In my last post, I wrote about the industrious squirrels that have planted a lovely crop of sunflowers in our back yard. Unfortunately, most of the other plants that pop up, unbidden, untouched by human hands, are not as welcome. As the typical suburbanite knows, a dizzying number and variety of weeds grow smarter and more determined with every passing year. My husband, for example, is currently waging war against his leggy green nemesis, stiltgrass, which seeks to take over the lawn.
But there is one self-seeding flower that I’m always happy to see: the petunia.
I’ve known a few rather snooty gardeners who look down their noses at the petunia. They consider the flower to be too compliant, and therefore expected and ordinary. I’ve never felt that way. In the deep shade of old oaks and tulip poplars surrounding my childhood home in Atlanta, no sun-loving flowers ever lasted long. We tried repeatedly, but without success. I was elated to be able to grow mounds of bright, hearty petunias here in Virginia, on and around our sun-drenched back patio. They’re perfect in the big pots atop the brick pillars along the fence line. They bloom quickly and continuously, well into the fall, needing only light and fairly regular watering. I especially love this Queen of Hearts variety, above. With its red hearts separated by yellow ribbons, it pairs beautifully with a smaller red variety.

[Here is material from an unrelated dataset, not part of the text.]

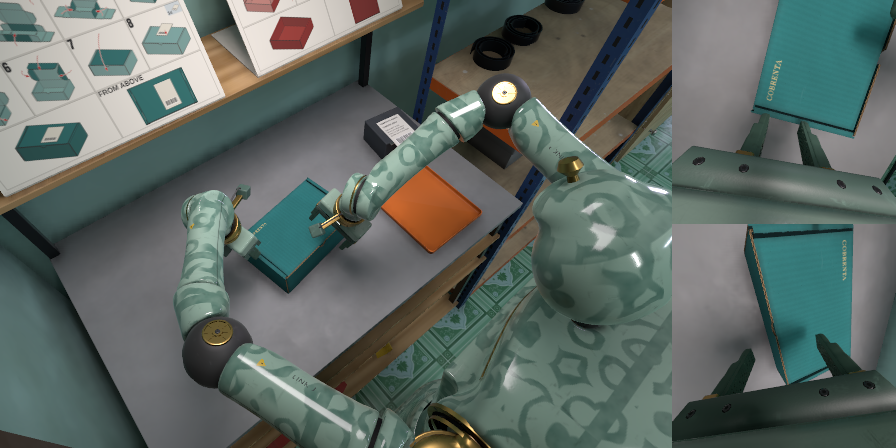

The petunias have been busy this season. They tend to choose appropriate and charming spots for self-planting. Last year I’d positioned a large clay bowl of the flowers atop the stepping stone by a gate. I used it for other plants this year, in a different location. But by June, petunias began sprouting up around the stone, never mind the thin, mulched soil. The seeds from the previous year’s spent flowers simply plant themselves, I’ve learned. And now, without any planning or care on my part, they’re flourishing.

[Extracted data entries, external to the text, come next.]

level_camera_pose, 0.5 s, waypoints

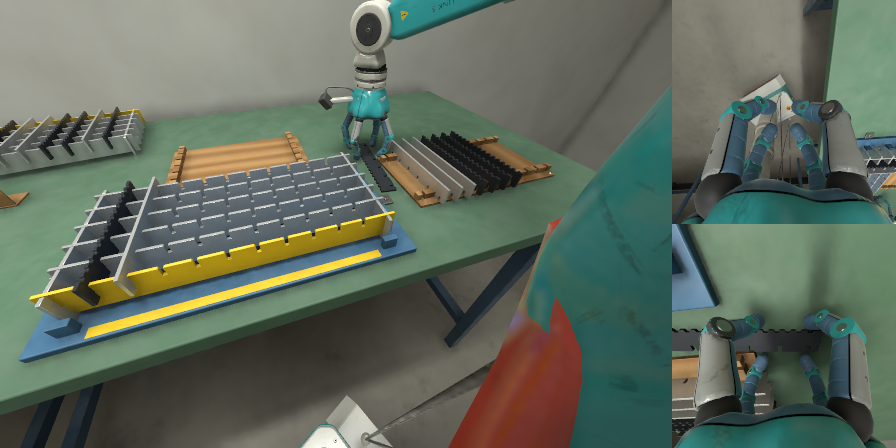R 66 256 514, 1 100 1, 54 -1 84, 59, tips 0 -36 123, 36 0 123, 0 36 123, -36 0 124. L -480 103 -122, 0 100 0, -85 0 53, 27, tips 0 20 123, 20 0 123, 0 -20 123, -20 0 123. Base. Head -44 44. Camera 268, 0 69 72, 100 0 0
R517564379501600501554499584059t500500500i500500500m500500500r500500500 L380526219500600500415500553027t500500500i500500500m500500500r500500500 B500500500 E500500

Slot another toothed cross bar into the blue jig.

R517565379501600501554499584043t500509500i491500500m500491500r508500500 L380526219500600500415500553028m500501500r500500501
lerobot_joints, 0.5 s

And yes, the squirrels planted two sunflowers among the petunias. (Trying to emulate the practice of our small furry friends, I buried a number of sunflower seeds in July. None of those sprouted.)

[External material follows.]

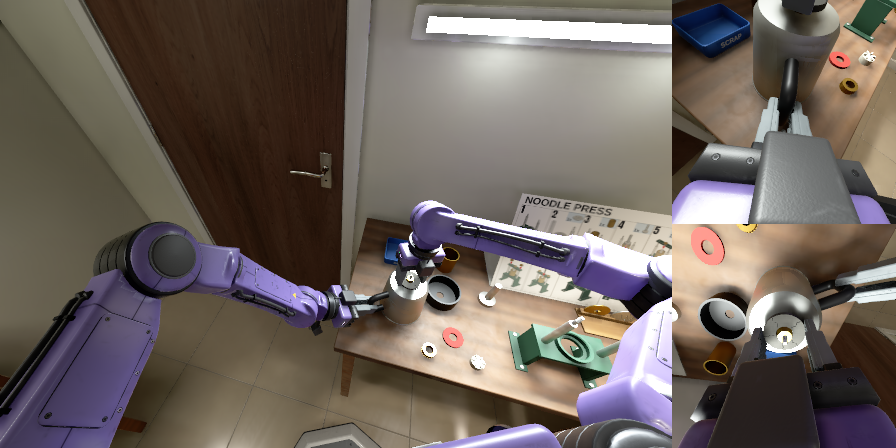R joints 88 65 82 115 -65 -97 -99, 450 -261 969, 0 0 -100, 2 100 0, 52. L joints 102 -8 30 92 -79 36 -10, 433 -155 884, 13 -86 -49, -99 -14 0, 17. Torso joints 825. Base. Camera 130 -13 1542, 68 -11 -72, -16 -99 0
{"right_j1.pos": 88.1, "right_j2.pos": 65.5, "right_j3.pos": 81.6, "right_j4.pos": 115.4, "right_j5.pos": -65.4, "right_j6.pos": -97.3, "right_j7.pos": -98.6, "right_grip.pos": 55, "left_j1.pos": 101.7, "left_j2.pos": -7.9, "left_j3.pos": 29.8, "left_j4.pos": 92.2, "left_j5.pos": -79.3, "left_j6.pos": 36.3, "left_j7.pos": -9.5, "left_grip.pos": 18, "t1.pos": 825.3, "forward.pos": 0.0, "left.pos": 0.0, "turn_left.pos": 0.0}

If there’s a little room to spare, a petunia or two may move in. Easy-going, if uninvited guests, they’ll adapt to most any accommodation. This bright red petunia made herself at home with a spiky-stemmed Crown of Thorns plant, which bears small, similarly colored blooms.
Petunias are well-equipped for a challenge. Deep within each flower are those tiny seeds, seeds of hope. They’re the promise of new life that lies ahead, even when all might seem lost. The little plant above sprouted from seeds that searched out a smidgen of soil in the grout of our bluestone patio. It’s been sending forth a regular succession of fuchsia and white blossoms since July. When I’m tempted to see the world as a swirling mess of meanness, chaos and confusion, I try to think of this humble yet persistent patio petunia. Even in an inhospitable environment akin to bare, unyielding stone, seeds of hope are constantly being planted. I’ll try to look for the seeds, recognize the sprouts, and do my best to nourish them. Pay attention to the petunia. Like the sunflower, it offers powerful life lessons!